Today, a day after discussing his voice issues, Google CEO Larry Page took the stage at I/O keynote. He skipped last year’s conference and a few earnings calls after it due to those same voice problems, which he has noted are improving. Page even did something a little new for I/O — taking questions at the end of his talk.
At I/O, Page discussed how important it is for both the developers and Google itself to keep dedicating themselves to technology, to make sure that people everywhere can get access to it. He also discussed his relationship with his father, and how important that was in influencing him when it comes to innovation:
My dad was really interested in technology. He drove me and my family all across the country to go to a robotis company. Then we got there, he thought it was so important his son would go to the conference.
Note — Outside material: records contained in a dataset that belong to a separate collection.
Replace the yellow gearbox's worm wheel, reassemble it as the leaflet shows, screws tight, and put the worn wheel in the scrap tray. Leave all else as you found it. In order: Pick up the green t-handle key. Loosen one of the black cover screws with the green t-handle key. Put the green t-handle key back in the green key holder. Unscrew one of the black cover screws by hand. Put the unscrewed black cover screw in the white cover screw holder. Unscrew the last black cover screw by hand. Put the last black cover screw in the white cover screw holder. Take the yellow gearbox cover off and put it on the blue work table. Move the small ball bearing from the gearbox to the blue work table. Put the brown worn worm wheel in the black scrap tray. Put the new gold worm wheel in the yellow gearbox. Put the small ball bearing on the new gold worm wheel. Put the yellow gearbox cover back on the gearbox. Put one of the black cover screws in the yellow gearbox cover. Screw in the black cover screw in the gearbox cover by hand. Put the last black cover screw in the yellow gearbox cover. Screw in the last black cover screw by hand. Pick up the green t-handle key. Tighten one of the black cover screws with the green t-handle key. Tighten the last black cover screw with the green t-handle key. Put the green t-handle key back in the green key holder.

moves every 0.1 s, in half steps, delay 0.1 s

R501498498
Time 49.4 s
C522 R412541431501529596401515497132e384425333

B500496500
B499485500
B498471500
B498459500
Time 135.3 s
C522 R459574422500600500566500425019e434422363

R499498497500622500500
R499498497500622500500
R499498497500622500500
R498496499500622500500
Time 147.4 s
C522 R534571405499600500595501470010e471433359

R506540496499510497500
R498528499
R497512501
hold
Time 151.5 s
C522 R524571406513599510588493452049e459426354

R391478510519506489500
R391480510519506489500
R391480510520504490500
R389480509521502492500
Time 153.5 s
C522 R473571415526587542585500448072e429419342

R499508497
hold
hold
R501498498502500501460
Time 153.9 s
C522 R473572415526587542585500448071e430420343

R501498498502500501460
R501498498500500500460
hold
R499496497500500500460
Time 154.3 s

He moved on to discuss how important it is to be able to put all of its work on every single device, making Google a platform to build from. Page notes that adoption of technology is now “much, much faster” and the smartphone itself shows that. Page wants technology to do the hard work, meaning that consumers should be able to use technology, not be used by it. Google’s latest design choices and product announcements reflect that line of thinking, specifically the ease of use that comes with Google Now.
His philosophy can be best summed up with this quote: “We should be building great things that don’t exist.” This is why Google doesn’t pay attention to competition who is working on similar products, it tries to stay one step ahead with things like self-driving cars and Glass.
Page being on stage is a big deal, as it shows that the company is unified under his direction, regardless of his medical condition.
When asked about freedom of information, Page said that in hundreds of countries in the world, Google is speaking to leaders of countries, specifically its Chairman, Eric Schmidt, to keep dialogue open about protecting users’ privacy as well as keeping your freedom of speech intact.